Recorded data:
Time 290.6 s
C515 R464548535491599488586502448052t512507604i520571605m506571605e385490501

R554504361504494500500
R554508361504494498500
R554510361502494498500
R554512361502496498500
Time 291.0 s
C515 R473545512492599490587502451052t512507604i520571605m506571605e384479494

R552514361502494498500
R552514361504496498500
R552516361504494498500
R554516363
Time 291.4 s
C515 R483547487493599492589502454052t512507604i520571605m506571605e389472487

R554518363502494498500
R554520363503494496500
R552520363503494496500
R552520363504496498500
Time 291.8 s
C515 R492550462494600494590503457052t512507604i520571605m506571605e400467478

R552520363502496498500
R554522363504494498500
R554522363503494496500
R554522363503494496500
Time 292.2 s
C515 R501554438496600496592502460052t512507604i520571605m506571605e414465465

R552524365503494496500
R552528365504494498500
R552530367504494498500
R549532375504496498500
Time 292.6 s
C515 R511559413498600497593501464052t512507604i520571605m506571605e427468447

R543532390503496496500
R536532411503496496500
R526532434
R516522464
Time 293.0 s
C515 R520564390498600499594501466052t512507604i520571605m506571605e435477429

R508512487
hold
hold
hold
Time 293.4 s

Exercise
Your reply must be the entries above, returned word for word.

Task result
Time 290.6 s
C515 R464548535491599488586502448052t512507604i520571605m506571605e385490501

R554504361504494500500
R554508361504494498500
R554510361502494498500
R554512361502496498500
Time 291.0 s
C515 R473545512492599490587502451052t512507604i520571605m506571605e384479494

R552514361502494498500
R552514361504496498500
R552516361504494498500
R554516363
Time 291.4 s
C515 R483547487493599492589502454052t512507604i520571605m506571605e389472487

R554518363502494498500
R554520363503494496500
R552520363503494496500
R552520363504496498500
Time 291.8 s
C515 R492550462494600494590503457052t512507604i520571605m506571605e400467478

R552520363502496498500
R554522363504494498500
R554522363503494496500
R554522363503494496500
Time 292.2 s
C515 R501554438496600496592502460052t512507604i520571605m506571605e414465465

R552524365503494496500
R552528365504494498500
R552530367504494498500
R549532375504496498500
Time 292.6 s
C515 R511559413498600497593501464052t512507604i520571605m506571605e427468447

R543532390503496496500
R536532411503496496500
R526532434
R516522464
Time 293.0 s
C515 R520564390498600499594501466052t512507604i520571605m506571605e435477429

R508512487
hold
hold
hold
Time 293.4 s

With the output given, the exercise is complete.